Publication year - 2013
Publication title -
clinical oral implants research
Language(s) - English
Resource type - Journals
SCImago Journal Rank - 2.407
H-Index - 161
eISSN - 1600-0501
pISSN - 0905-7161
DOI - 10.1111/j.1600-0501.2012.02491.x
Subject(s) - medicine , dentistry , implant , gingival margin , radiological weapon , major duodenal papilla , orthodontics , surgery
Objective The aim was to compare the clinical, aesthetic and radiological outcome of immediately placed implants in sockets with or without periapical pathology 5 years after placement. Materials and methods Twenty‐seven patients were followed 5 years after immediate implant placement (test‐group: 12 patients with periapical pathologies; control‐group: 15 patients without periapical pathology). Clinical ( FMBS , FMPS , CAL , keratinized mucosa), aesthetical (length of clinical crown, Papilla index), and radiological (vertical distance implant shoulder to first bone to implant contact ( IS ‐ BIC )) parameters were assessed. Both 95% confidence intervals, as well as results of statistical tests (one‐sample, two‐sample, paired t ‐test) were provided. Results After 5 years the implant survival rate was 100% for all 27 implants. In the test group the width of the keratinized mucosa increased significantly over the observation period (0.8 ± 1.0 mm). Concerning aesthetic parameters at the 3‐month as well as at the 5‐year examination no statistically significant difference could be found between the two groups. In the control‐group the papilla mesial and distal to the implant increased statistically significant during the observation period by 0.5 ± 0.5 and 0.4 ± 0.6 index score points, respectively. The position of the gingival margin at the implant site and the two neighboring teeth remained stable. At the 5‐year visit IS ‐ BIC measured between 1.4 ± 0.5 mm (mesial, control) and 1.7 ± 0.7 mm (distal, test), no significant difference could be found between the two groups.
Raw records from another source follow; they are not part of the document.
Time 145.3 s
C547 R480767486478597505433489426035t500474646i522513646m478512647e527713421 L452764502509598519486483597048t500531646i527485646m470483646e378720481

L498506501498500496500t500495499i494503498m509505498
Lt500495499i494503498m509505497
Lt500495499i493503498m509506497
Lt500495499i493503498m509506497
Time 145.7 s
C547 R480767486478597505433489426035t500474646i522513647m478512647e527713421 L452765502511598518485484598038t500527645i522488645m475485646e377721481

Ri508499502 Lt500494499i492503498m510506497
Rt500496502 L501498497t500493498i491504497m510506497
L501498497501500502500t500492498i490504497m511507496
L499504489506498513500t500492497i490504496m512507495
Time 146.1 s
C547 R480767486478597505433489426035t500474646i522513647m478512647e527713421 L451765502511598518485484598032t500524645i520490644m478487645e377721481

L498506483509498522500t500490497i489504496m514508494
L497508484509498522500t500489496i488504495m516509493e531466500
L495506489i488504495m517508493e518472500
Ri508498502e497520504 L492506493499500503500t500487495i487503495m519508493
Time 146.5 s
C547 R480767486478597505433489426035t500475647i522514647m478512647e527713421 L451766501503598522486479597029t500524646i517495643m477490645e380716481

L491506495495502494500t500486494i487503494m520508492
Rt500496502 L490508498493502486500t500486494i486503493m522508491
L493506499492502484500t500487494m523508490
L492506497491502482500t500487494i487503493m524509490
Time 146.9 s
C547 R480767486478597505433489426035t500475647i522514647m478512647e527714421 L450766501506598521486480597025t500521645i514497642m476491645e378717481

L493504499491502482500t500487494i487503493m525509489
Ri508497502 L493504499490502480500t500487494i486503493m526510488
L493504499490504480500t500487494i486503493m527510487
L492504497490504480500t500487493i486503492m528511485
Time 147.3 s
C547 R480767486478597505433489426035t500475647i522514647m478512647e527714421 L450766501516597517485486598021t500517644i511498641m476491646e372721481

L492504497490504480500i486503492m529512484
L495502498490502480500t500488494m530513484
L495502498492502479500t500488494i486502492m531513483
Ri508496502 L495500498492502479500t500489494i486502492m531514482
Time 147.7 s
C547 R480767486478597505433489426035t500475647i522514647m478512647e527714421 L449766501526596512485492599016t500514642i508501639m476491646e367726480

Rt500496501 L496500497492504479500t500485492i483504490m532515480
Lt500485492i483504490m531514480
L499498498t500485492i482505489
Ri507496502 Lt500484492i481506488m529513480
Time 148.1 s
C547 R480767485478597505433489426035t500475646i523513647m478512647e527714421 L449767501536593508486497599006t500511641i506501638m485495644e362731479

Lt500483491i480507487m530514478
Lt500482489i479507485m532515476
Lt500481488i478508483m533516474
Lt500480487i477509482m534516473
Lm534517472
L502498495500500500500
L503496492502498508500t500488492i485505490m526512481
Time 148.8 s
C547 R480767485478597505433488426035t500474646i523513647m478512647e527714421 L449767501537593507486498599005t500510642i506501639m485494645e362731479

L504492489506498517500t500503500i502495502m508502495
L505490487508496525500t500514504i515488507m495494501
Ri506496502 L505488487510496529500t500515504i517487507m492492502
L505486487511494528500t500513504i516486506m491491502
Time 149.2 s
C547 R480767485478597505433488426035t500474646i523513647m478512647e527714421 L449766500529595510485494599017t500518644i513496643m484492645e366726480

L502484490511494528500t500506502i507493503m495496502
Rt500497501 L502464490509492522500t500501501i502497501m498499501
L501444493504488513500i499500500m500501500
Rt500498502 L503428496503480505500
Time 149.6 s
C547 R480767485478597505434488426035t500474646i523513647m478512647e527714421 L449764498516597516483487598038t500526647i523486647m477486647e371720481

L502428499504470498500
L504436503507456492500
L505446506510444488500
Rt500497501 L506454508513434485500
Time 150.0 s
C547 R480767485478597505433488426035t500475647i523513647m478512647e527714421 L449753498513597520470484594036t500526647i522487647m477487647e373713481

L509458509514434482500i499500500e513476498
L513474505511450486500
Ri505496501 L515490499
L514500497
Over the observation period no statistically significant change of IS ‐ BIC could be found in the test‐ as well as in the control‐group. None of the examined radiographs revealed any signs of retrograde peri‐implantitis. Conclusion The replacement of teeth exhibiting periapical pathologies by implants placed immediately after tooth extraction can be a successful treatment modality with no disadvantages in clinical, aesthetical and radiological parameters to immediately placed implants into healthy sockets.